Achilles Tendon: Recovery and Prevention
Soreness or swelling of your Achilles tendon is caused by overuse or trauma. Constant stress placed on the Achilles tendon causes irritation, inflammation and pain.
There are several factors that can lead to inflammation of the Achilles tendon:
- Tiredness or increased stress levels
- Poor running technique (biomechanics)
- Reduced lower limb and core muscle strength
- Poor balance (proprioception)
- Poor flexibility
- Inadequate footwear
- Running on hard surfaces
If you notice swelling in your Achilles tendon, the initial treatment is POLICE – Prevent further damage, Optimal Loading, Ice, Compression, Elevation.
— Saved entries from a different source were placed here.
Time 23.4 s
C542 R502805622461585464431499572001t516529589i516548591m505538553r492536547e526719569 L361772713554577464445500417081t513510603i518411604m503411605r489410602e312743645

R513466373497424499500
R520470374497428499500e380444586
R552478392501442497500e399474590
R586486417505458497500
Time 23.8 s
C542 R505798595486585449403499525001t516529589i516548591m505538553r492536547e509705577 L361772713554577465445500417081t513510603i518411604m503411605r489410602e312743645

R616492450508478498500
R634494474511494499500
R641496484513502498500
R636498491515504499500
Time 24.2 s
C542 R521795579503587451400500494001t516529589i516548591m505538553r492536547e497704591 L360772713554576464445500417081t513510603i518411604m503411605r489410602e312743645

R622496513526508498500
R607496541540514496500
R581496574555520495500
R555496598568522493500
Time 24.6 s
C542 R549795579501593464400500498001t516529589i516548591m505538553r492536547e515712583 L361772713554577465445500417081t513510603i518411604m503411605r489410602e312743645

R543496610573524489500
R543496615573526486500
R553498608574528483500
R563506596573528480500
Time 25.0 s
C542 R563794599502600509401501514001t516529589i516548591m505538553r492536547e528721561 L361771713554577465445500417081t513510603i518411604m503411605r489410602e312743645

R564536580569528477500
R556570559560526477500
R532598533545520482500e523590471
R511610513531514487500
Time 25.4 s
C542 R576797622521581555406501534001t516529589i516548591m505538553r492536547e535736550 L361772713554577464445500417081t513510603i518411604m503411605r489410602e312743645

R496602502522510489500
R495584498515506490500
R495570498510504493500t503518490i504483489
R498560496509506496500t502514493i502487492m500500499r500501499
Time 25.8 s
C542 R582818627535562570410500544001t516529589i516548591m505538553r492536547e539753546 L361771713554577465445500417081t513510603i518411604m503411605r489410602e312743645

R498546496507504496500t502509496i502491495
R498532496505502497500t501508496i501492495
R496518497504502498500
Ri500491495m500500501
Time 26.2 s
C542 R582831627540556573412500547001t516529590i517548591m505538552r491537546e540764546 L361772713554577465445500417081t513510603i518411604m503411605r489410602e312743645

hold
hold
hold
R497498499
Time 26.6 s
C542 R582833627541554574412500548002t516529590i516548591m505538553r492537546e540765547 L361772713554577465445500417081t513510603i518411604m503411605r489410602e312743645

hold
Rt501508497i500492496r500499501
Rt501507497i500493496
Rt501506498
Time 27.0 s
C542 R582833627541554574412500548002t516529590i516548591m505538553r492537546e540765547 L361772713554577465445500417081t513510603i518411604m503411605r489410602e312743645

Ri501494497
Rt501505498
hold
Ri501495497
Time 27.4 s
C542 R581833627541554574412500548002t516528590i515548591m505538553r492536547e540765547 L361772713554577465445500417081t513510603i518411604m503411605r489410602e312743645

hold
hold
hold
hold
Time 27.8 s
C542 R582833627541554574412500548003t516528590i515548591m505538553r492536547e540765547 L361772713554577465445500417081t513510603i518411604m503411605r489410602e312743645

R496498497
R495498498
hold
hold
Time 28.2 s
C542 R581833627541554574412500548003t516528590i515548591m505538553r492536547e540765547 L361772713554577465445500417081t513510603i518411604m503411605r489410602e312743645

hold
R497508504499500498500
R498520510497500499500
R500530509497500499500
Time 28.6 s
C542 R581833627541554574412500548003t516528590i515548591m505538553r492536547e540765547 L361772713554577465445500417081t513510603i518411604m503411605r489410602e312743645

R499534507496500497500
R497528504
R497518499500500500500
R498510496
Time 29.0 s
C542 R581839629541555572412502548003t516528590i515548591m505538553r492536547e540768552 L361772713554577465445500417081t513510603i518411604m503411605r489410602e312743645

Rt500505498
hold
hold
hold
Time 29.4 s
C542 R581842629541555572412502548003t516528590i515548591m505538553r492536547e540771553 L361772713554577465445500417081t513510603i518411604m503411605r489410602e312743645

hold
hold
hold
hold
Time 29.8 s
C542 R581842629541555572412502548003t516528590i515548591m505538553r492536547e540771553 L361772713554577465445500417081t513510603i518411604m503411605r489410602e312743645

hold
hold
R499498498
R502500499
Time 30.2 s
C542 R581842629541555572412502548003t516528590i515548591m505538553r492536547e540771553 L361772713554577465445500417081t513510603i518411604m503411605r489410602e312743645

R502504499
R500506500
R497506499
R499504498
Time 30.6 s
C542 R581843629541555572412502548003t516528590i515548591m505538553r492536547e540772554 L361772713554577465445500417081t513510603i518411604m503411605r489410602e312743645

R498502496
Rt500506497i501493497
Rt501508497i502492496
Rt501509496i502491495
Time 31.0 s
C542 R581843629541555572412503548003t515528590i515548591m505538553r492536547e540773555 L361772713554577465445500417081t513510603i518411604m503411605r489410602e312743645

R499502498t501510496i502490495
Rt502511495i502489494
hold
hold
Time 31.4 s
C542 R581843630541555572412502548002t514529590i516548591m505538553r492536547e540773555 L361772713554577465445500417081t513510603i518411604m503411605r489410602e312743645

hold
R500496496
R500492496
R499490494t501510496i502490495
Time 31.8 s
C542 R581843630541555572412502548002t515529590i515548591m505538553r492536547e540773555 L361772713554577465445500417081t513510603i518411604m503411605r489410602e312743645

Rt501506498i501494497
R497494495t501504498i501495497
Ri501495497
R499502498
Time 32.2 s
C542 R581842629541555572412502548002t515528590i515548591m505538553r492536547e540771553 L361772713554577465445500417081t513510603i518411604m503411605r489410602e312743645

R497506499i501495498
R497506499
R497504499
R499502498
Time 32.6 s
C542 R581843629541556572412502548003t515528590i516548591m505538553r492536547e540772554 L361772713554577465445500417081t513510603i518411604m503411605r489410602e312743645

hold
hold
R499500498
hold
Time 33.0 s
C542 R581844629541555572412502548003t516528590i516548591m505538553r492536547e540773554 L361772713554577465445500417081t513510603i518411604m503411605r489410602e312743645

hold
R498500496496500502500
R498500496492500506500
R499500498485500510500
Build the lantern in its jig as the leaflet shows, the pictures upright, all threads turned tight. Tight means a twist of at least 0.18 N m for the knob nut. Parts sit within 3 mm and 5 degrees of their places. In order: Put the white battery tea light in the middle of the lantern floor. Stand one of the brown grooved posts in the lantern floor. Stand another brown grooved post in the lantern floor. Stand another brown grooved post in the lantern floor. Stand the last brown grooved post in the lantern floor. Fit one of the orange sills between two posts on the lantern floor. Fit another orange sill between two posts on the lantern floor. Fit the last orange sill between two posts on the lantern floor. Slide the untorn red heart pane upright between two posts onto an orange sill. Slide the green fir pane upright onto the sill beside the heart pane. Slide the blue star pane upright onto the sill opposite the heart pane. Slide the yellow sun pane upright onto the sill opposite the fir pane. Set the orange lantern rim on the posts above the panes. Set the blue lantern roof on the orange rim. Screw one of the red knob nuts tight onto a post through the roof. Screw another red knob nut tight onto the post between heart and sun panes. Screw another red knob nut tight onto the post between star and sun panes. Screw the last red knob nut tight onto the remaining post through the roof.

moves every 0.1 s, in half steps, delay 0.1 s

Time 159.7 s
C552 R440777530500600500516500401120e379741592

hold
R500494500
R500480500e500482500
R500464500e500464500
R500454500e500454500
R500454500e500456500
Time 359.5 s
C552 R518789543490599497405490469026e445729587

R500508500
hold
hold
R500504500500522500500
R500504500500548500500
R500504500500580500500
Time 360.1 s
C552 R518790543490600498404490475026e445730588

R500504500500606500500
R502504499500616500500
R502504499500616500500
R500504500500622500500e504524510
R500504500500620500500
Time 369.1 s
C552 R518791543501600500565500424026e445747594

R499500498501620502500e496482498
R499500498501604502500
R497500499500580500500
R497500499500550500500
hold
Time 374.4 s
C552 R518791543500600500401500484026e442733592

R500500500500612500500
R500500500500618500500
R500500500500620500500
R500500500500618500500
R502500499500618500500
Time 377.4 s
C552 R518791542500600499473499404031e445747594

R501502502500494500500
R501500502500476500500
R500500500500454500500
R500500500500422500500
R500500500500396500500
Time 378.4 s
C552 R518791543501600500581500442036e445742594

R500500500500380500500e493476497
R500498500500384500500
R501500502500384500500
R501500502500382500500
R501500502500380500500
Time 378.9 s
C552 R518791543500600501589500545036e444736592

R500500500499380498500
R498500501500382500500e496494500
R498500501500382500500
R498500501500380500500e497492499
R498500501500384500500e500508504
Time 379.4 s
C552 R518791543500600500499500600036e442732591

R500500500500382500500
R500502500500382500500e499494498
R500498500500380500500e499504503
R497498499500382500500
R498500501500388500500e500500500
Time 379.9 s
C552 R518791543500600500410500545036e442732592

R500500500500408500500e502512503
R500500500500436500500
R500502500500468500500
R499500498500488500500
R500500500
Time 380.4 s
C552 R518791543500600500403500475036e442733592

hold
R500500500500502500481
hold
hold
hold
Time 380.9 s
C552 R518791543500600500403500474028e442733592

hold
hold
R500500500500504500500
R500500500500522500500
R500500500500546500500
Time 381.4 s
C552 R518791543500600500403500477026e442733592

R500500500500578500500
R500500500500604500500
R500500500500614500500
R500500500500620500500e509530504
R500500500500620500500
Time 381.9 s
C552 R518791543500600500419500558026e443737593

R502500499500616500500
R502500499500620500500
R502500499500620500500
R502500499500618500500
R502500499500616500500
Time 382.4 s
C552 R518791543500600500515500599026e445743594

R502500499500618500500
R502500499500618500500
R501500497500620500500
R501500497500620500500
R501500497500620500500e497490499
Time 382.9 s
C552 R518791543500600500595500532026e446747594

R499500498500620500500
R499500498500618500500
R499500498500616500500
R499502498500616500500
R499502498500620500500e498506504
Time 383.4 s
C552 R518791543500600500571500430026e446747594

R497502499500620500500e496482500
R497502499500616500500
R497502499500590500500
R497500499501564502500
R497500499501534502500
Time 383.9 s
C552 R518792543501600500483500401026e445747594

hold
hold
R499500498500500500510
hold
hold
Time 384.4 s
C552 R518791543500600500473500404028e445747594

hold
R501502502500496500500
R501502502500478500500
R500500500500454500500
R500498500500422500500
Preventing Further Damage:
If your Achilles tendon is injured then the first thing to do is minimize any further damage. The easiest way to do this is to stop or minimize any activities that cause your Achilles to get sore. Your Chartered Physiotherapist is fully qualified to determine the extent of the damage in your Achilles tendon and advise you on the appropriate management strategy to adopt.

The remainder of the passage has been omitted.